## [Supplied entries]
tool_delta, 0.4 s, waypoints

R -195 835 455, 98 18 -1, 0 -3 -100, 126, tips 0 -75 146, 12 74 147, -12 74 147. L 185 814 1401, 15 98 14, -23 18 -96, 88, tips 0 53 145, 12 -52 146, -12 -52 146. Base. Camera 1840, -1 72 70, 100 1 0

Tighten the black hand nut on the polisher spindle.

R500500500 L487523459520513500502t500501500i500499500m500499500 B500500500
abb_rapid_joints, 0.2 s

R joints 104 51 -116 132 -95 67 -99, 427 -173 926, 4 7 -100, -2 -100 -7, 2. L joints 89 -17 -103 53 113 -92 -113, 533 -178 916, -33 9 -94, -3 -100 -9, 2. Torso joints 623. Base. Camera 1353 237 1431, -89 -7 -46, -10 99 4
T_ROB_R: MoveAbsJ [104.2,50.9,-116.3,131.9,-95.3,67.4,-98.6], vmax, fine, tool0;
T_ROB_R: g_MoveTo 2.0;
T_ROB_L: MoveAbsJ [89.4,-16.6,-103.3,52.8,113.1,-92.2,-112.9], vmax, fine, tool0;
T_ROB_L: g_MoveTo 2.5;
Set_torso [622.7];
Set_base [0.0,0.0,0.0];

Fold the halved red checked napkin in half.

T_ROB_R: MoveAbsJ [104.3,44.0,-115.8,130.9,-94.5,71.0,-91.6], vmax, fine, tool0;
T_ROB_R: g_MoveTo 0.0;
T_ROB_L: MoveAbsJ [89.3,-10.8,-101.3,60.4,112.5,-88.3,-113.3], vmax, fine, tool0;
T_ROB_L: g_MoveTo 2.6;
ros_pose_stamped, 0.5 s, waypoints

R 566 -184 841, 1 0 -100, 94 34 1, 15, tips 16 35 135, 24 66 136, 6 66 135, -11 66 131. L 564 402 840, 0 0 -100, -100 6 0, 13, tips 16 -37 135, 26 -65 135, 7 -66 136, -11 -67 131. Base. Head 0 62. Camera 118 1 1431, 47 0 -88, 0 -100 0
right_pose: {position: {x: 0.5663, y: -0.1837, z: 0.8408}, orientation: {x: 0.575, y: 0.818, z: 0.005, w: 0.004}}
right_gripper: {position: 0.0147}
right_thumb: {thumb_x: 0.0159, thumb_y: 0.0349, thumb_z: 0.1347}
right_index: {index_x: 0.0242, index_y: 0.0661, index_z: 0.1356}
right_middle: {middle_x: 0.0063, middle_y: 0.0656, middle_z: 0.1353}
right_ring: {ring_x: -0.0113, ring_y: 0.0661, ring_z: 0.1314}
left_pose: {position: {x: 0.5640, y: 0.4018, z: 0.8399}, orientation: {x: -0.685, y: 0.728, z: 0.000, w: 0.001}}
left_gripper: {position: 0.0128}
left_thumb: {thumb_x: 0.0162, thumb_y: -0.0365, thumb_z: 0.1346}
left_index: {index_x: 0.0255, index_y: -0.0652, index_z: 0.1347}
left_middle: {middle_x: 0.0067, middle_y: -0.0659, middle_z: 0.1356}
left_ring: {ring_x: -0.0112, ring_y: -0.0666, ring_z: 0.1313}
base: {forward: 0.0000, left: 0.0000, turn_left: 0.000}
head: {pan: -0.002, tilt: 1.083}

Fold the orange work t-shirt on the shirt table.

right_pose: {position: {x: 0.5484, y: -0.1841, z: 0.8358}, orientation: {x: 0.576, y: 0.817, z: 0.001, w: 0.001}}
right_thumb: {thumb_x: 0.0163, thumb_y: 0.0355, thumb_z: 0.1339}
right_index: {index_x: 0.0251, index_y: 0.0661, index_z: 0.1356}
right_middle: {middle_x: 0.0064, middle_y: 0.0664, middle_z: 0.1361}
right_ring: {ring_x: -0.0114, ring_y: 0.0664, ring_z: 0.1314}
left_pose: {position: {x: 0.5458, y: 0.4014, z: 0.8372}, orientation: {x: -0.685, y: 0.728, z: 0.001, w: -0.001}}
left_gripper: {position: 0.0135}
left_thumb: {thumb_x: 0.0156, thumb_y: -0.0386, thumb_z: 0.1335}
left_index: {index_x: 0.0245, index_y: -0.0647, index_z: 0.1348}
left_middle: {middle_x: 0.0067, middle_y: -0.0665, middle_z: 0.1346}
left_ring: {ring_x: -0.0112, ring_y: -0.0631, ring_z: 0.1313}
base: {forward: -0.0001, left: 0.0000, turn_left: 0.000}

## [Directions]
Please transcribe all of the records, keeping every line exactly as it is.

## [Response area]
tool_delta, 0.4 s, waypoints

R -195 835 455, 98 18 -1, 0 -3 -100, 126, tips 0 -75 146, 12 74 147, -12 74 147. L 185 814 1401, 15 98 14, -23 18 -96, 88, tips 0 53 145, 12 -52 146, -12 -52 146. Base. Camera 1840, -1 72 70, 100 1 0

Tighten the black hand nut on the polisher spindle.

R500500500 L487523459520513500502t500501500i500499500m500499500 B500500500
abb_rapid_joints, 0.2 s

R joints 104 51 -116 132 -95 67 -99, 427 -173 926, 4 7 -100, -2 -100 -7, 2. L joints 89 -17 -103 53 113 -92 -113, 533 -178 916, -33 9 -94, -3 -100 -9, 2. Torso joints 623. Base. Camera 1353 237 1431, -89 -7 -46, -10 99 4
T_ROB_R: MoveAbsJ [104.2,50.9,-116.3,131.9,-95.3,67.4,-98.6], vmax, fine, tool0;
T_ROB_R: g_MoveTo 2.0;
T_ROB_L: MoveAbsJ [89.4,-16.6,-103.3,52.8,113.1,-92.2,-112.9], vmax, fine, tool0;
T_ROB_L: g_MoveTo 2.5;
Set_torso [622.7];
Set_base [0.0,0.0,0.0];

Fold the halved red checked napkin in half.

T_ROB_R: MoveAbsJ [104.3,44.0,-115.8,130.9,-94.5,71.0,-91.6], vmax, fine, tool0;
T_ROB_R: g_MoveTo 0.0;
T_ROB_L: MoveAbsJ [89.3,-10.8,-101.3,60.4,112.5,-88.3,-113.3], vmax, fine, tool0;
T_ROB_L: g_MoveTo 2.6;
ros_pose_stamped, 0.5 s, waypoints

R 566 -184 841, 1 0 -100, 94 34 1, 15, tips 16 35 135, 24 66 136, 6 66 135, -11 66 131. L 564 402 840, 0 0 -100, -100 6 0, 13, tips 16 -37 135, 26 -65 135, 7 -66 136, -11 -67 131. Base. Head 0 62. Camera 118 1 1431, 47 0 -88, 0 -100 0
right_pose: {position: {x: 0.5663, y: -0.1837, z: 0.8408}, orientation: {x: 0.575, y: 0.818, z: 0.005, w: 0.004}}
right_gripper: {position: 0.0147}
right_thumb: {thumb_x: 0.0159, thumb_y: 0.0349, thumb_z: 0.1347}
right_index: {index_x: 0.0242, index_y: 0.0661, index_z: 0.1356}
right_middle: {middle_x: 0.0063, middle_y: 0.0656, middle_z: 0.1353}
right_ring: {ring_x: -0.0113, ring_y: 0.0661, ring_z: 0.1314}
left_pose: {position: {x: 0.5640, y: 0.4018, z: 0.8399}, orientation: {x: -0.685, y: 0.728, z: 0.000, w: 0.001}}
left_gripper: {position: 0.0128}
left_thumb: {thumb_x: 0.0162, thumb_y: -0.0365, thumb_z: 0.1346}
left_index: {index_x: 0.0255, index_y: -0.0652, index_z: 0.1347}
left_middle: {middle_x: 0.0067, middle_y: -0.0659, middle_z: 0.1356}
left_ring: {ring_x: -0.0112, ring_y: -0.0666, ring_z: 0.1313}
base: {forward: 0.0000, left: 0.0000, turn_left: 0.000}
head: {pan: -0.002, tilt: 1.083}

Fold the orange work t-shirt on the shirt table.

right_pose: {position: {x: 0.5484, y: -0.1841, z: 0.8358}, orientation: {x: 0.576, y: 0.817, z: 0.001, w: 0.001}}
right_thumb: {thumb_x: 0.0163, thumb_y: 0.0355, thumb_z: 0.1339}
right_index: {index_x: 0.0251, index_y: 0.0661, index_z: 0.1356}
right_middle: {middle_x: 0.0064, middle_y: 0.0664, middle_z: 0.1361}
right_ring: {ring_x: -0.0114, ring_y: 0.0664, ring_z: 0.1314}
left_pose: {position: {x: 0.5458, y: 0.4014, z: 0.8372}, orientation: {x: -0.685, y: 0.728, z: 0.001, w: -0.001}}
left_gripper: {position: 0.0135}
left_thumb: {thumb_x: 0.0156, thumb_y: -0.0386, thumb_z: 0.1335}
left_index: {index_x: 0.0245, index_y: -0.0647, index_z: 0.1348}
left_middle: {middle_x: 0.0067, middle_y: -0.0665, middle_z: 0.1346}
left_ring: {ring_x: -0.0112, ring_y: -0.0631, ring_z: 0.1313}
base: {forward: -0.0001, left: 0.0000, turn_left: 0.000}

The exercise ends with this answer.